Grown-Ups (1980)
“We’re back to normal now, aren’t we?”
Grown Ups is an early Mike Leigh made-for-television film. Director Leigh has a special talent for creating British working class characters, and in this film the subjects are Mandy (Lesley Manville) and Dick (Philip Davis), a young newlywed couple. Mandy and Dick move into their new home–a tatty council house–and the move is an ‘arrival’ in more ways than one. Now that they have a council house, Mandy feels that they are ready to start a family, but Dick doesn’t want to take that step yet. Their tatty council house is right next door to the perfectly maintained private home of a former teacher, Mr. Butcher and his wife, fellow teacher Christine. It’s a unpleasant shock for Mr. Butcher to have his former pupils living right next door, and he’d rather have nothing at all to do with the new neighbours.
Grown Ups is a portrait of two marriages, and neither couple is destined for much happiness. Dick is sullen, resentful, and unpleasant. He clings to old-fashioned notions rather desperately, and he would be a pitiful character if he weren’t so utterly unappealing. Mandy’s annoying sister, Gloria, won’t leave the couple alone. She finds every excuse to pester Dick and Mandy and is constantly ‘dropping in’. The Butchers’ marriage isn’t much happier. Mr. Butcher has some rather annoying habits, and it takes the patience of a saint to suffer through every day life with him. Christine, apparently, does have that much patience. She’s long-suffering, undemanding, and self-contained, and all those qualities result in her being ignored at times and taken for granted at others. But at least Mr. Butcher’s self-righteous pomposity is more benign than Dick’s brutal and crude approaches to domestic tranquility.

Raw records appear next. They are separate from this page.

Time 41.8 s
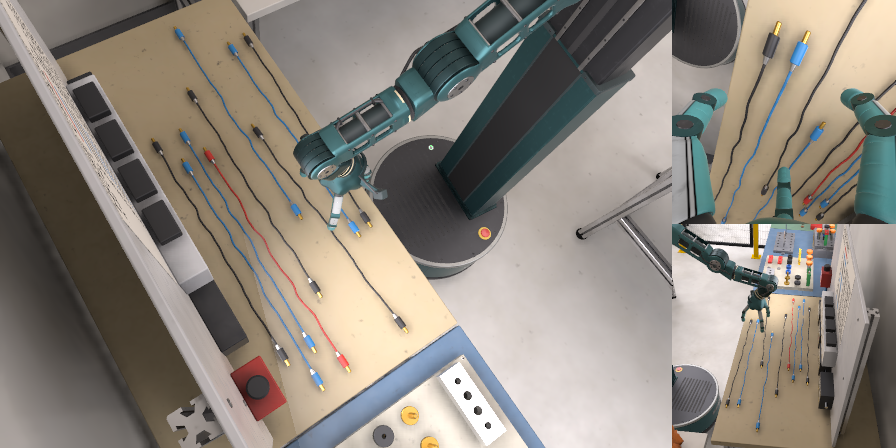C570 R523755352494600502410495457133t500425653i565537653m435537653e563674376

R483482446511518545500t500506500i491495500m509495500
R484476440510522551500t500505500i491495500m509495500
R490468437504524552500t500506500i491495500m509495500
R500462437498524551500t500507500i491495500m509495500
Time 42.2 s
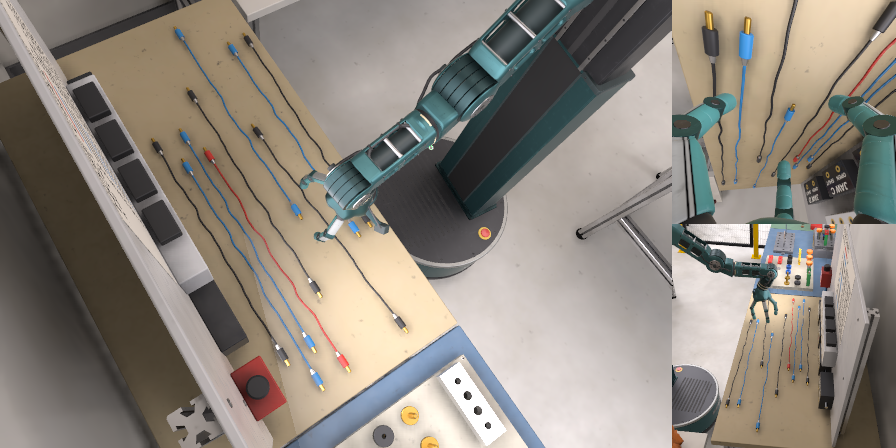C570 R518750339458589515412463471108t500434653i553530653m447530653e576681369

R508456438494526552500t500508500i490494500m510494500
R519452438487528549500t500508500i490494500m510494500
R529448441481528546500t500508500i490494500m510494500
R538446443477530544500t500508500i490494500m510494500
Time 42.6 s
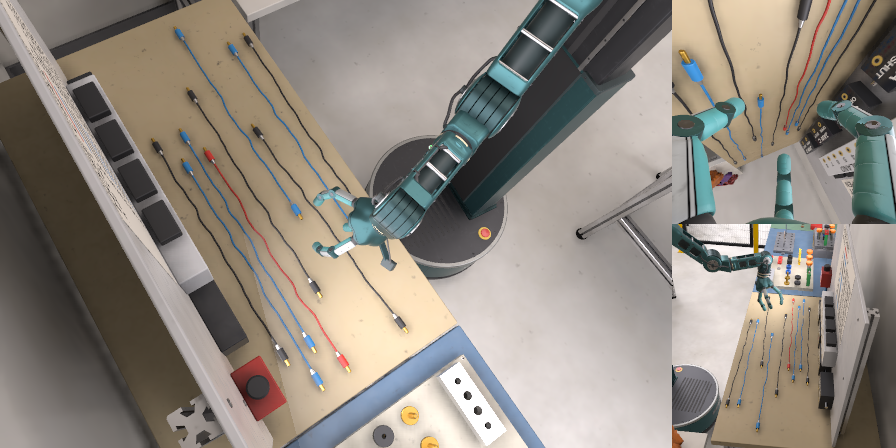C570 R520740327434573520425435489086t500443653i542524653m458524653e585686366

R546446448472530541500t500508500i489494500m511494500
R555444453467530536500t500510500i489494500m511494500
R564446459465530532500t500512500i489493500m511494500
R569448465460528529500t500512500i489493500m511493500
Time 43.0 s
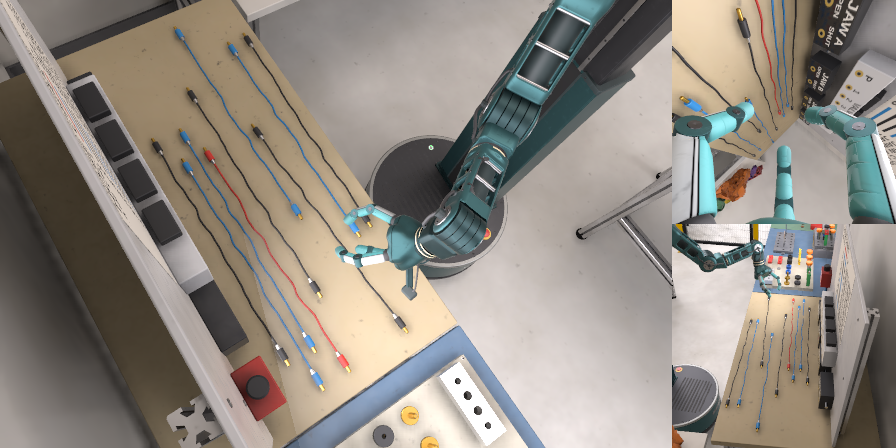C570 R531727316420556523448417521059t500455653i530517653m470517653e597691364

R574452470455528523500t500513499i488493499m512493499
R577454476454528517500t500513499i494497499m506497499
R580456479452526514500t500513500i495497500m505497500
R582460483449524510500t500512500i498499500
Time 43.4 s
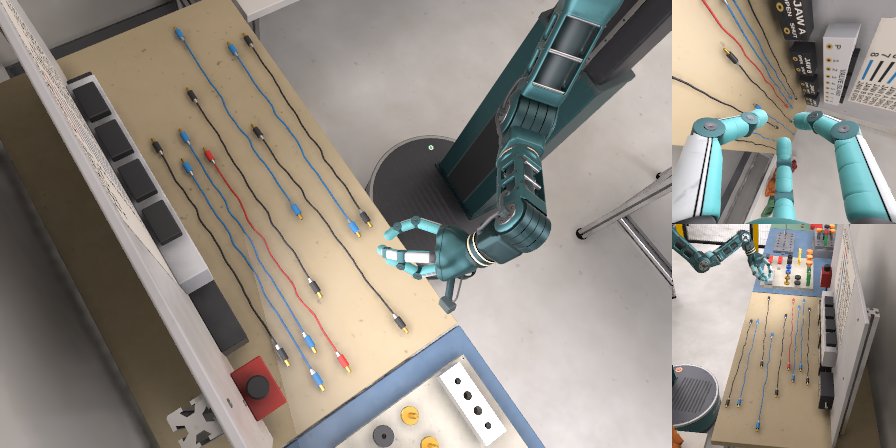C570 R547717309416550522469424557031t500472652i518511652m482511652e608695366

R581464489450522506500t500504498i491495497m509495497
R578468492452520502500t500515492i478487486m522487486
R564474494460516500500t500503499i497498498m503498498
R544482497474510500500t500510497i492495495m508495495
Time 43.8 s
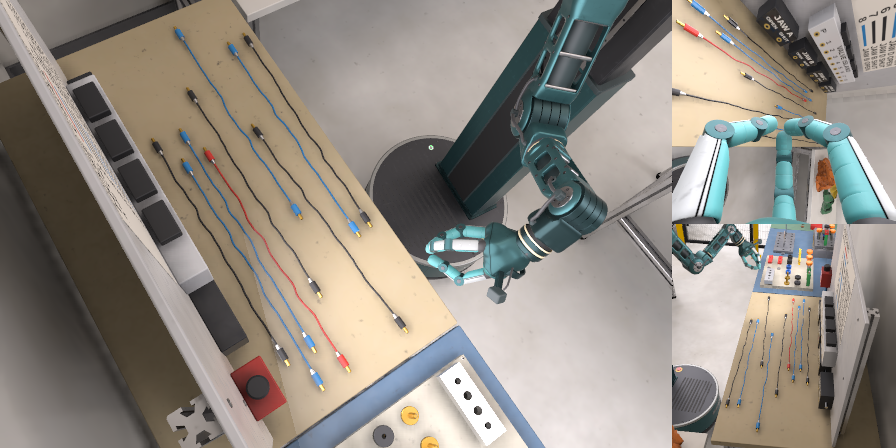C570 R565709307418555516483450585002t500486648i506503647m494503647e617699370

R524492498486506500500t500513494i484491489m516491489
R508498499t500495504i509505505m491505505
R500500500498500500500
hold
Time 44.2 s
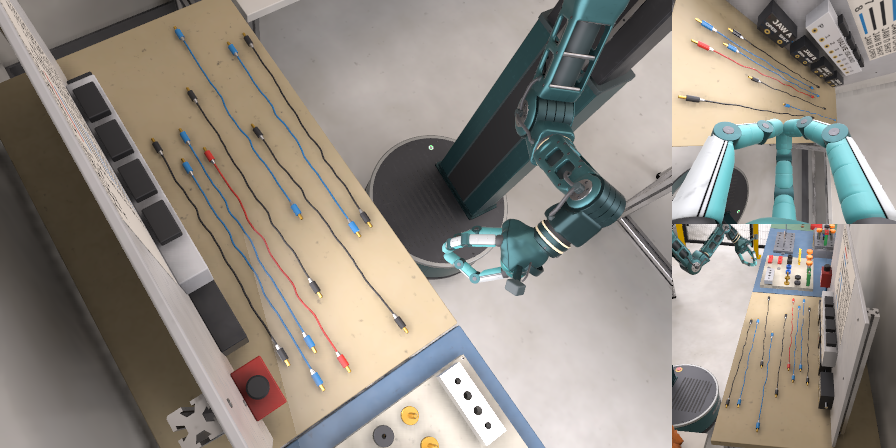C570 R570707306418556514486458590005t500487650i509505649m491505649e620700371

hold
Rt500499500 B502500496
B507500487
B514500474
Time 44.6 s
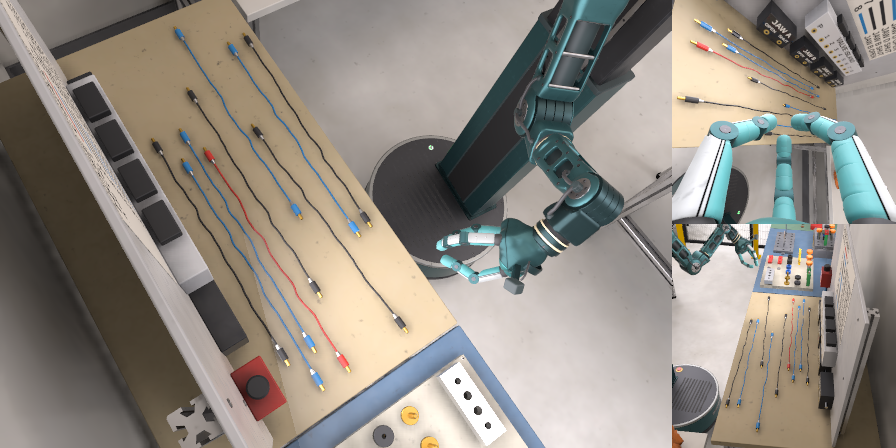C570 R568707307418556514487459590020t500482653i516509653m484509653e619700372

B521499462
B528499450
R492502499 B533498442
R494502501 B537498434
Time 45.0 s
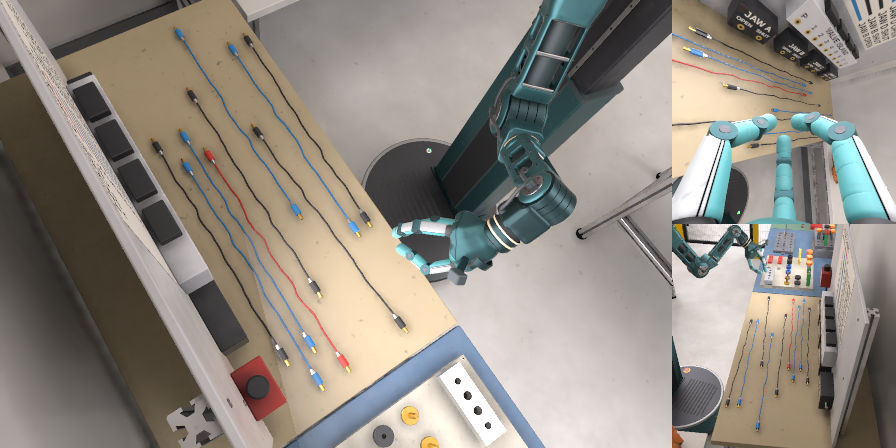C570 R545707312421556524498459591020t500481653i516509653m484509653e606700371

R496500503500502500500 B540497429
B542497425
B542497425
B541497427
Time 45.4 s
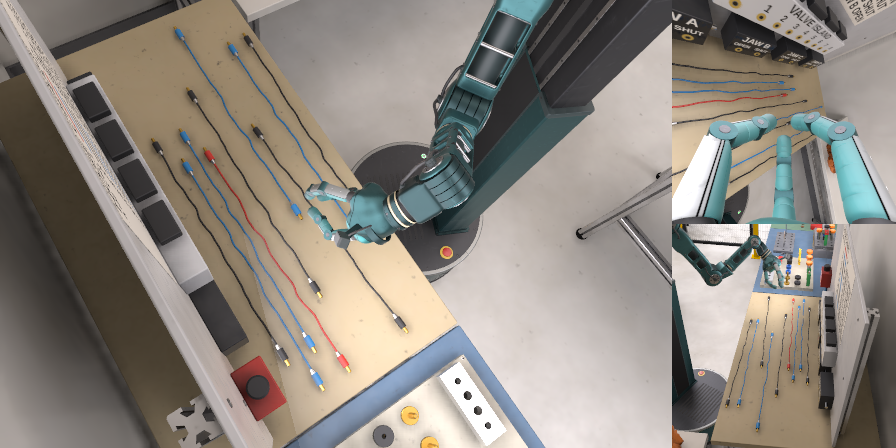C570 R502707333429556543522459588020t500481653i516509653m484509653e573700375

All of the performances are perfect. Brenda Blethyn, who plays Mandy’s loony spinster sister, Gloria, is a wonderful comedienne. In Grown Ups, she’s neurotic, deranged, and needy. Some of her screechy speeches tend to grate after a while, and one longs to eject Gloria oneself … permanently. As with other Mike Leigh films, the characters are not pleasant, and they are sometimes painful to watch. While touted as a comedy film, the style of humor is uniquely Mike Leigh’s, and that means it’s black, bleak, pessimistic humor. If you are a fan of Mike Leigh films, then I would recommend Grown-Ups. Non-British viewers may find some of the accents difficult to understand, and they may also bored by the film as it emphasizes and skewers British class differences.